Like Louis CK’s project, TWiT programs are better than anything Laporte — or, in my opinion, anyone — has ever done in his field. Without corporate meddling, the shows are more authentic and directly connected to the audience. They constantly improve with a rare kind of friction-free evolution that exists when you don’t need to get permission to change.
And rolling his own has given Laporte job security. Nobody can cancel him, and he doesn’t have to quit when the suits demand creative or ethical compromises.
The experiences of Louis CK and Leo Laporte should make all of us reconsider what new digital technologies have made possible for our own careers.
Turning pro with Google+ Hangouts
But wait a minute, you might say. I’m not America’s hottest comedian, nor do I have decades of broadcasting experience. How does all this apply to me?
You might be surprised.
What’s important to know is that new opportunities arise every year. What CK and Laporte did when they started was not possible five years earlier. And what was impossible last year may be possible now.
One brilliant example is the Hangouts feature of Google+. Hangouts, the social network’s free group videoconferencing feature, didn’t exist even six months ago, but now people are using it to remake their careers.
People with something to teach are turning Hangouts into classrooms, for example.
Music teachers like Rob Michael and Serge Chubinsky-Orlov are able to welcome students from all around the world and teach group classes (taking advantage of Hangout’s ability to handle 10 people at once).

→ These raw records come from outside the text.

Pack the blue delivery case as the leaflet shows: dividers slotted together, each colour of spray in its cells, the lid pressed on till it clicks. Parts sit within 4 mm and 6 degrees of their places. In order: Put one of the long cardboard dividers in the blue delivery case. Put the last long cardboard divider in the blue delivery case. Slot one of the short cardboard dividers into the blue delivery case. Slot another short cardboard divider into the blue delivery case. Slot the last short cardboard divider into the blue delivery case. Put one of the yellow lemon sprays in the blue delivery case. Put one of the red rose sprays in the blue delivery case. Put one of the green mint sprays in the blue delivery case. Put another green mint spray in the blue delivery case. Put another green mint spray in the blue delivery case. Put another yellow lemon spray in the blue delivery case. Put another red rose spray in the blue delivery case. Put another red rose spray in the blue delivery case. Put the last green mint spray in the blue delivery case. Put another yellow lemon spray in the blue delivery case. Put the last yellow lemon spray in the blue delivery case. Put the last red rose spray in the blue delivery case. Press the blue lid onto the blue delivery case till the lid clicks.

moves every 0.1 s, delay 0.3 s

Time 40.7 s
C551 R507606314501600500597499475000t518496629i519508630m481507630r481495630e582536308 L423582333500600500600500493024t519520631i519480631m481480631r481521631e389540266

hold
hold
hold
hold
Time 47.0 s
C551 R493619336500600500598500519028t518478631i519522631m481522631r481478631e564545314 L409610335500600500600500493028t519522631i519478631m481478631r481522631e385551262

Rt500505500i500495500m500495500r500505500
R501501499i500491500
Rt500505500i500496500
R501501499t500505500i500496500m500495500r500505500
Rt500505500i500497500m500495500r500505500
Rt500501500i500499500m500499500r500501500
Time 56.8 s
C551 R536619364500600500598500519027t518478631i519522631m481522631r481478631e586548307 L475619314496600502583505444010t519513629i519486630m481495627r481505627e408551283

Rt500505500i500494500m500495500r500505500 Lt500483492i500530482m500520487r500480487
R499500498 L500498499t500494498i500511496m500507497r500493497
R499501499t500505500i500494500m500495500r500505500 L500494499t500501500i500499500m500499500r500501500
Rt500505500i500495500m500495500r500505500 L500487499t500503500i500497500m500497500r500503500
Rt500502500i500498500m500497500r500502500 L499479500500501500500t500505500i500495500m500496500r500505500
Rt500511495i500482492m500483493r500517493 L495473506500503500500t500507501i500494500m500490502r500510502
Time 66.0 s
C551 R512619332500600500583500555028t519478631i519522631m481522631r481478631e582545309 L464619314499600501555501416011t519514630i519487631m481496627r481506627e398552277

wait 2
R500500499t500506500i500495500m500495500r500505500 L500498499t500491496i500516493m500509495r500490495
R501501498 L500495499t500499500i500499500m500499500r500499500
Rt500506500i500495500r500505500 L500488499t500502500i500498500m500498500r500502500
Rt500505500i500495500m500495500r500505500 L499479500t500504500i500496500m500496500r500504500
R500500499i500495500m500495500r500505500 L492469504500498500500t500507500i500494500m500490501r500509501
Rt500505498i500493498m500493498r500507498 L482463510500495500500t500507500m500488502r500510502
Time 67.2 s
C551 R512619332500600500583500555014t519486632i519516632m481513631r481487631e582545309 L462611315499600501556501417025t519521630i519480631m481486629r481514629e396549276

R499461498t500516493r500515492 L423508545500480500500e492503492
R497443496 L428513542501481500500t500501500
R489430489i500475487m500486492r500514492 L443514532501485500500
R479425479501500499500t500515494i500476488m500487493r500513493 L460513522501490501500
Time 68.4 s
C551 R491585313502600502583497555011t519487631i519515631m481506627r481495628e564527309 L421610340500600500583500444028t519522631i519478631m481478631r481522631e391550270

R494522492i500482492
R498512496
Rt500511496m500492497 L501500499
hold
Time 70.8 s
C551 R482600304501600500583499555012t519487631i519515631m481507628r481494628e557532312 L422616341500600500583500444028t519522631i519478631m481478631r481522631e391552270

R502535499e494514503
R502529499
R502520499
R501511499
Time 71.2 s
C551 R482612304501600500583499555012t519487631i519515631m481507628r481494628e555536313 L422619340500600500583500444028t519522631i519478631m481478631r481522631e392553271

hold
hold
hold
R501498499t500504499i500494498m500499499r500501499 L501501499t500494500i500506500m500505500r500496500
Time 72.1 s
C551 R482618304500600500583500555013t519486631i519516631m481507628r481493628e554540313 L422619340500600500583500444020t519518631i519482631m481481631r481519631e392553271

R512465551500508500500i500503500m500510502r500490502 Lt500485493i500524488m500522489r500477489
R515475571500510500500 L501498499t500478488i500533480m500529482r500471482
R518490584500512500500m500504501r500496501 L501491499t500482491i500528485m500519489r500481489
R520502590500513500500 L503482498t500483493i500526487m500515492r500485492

Lee Allison launched the Google+ Cooking School.
Photographer Maximilian Majewski does a Hangouts-based show called Photohangouts.
Jens Graikowski launched Hangouts-based “Cool Languages Classes,” which are open to students from all over the world.
Performers like Daria Musk are turning Hangouts into global stages. Musk told me that Google+ Hangouts “changed my life and career overnight.”
As Google+ grows, just about anyone with something to share or teach will be able to find paying students, even if the subject is obscure.
This week, Google announced upcoming features that could make Hangouts even more career-transformational.
One Hangouts feature known as Hangouts On Air lets a select group of users live-stream Hangout sessions via YouTube.
Google said that it would expand the number of people who can use the service, and make it “self-service,” meaning any approved user can just initiate a live broadcast.
Better still, Google will record these Hangout sessions and post them on YouTube.
These features will be soon rolled out to all Google+ users.
I was on the TWiT show This Week in Google this week, and Laporte told me that if these features had existed when he founded TWiT, he might have used them for some of his programming. That’s just another way of saying that Google’s new Hangouts make following in Laporte’s footsteps a lot easier than it would have been five years ago.
The new world of career re-invention
The Google+ Hangouts feature is just one example of the new universe of technologies that cut out the middleman and let people connect directly to an audience, customers or students.
Others include Amazon’s various publishing programs for self-publishing at very low cost, or Kickstarter, which uses a pledge system for raising money to create just about anything, from mobile gadget accessories to documentaries. And there are hundreds of others.
The trick is to constantly re-examine what your skills and passions are, what markets exist for those gifts, and how new technologies that eliminate the need for controlling intermediaries can help you create a new business that puts you in the driver’s seat of your own work — and your career.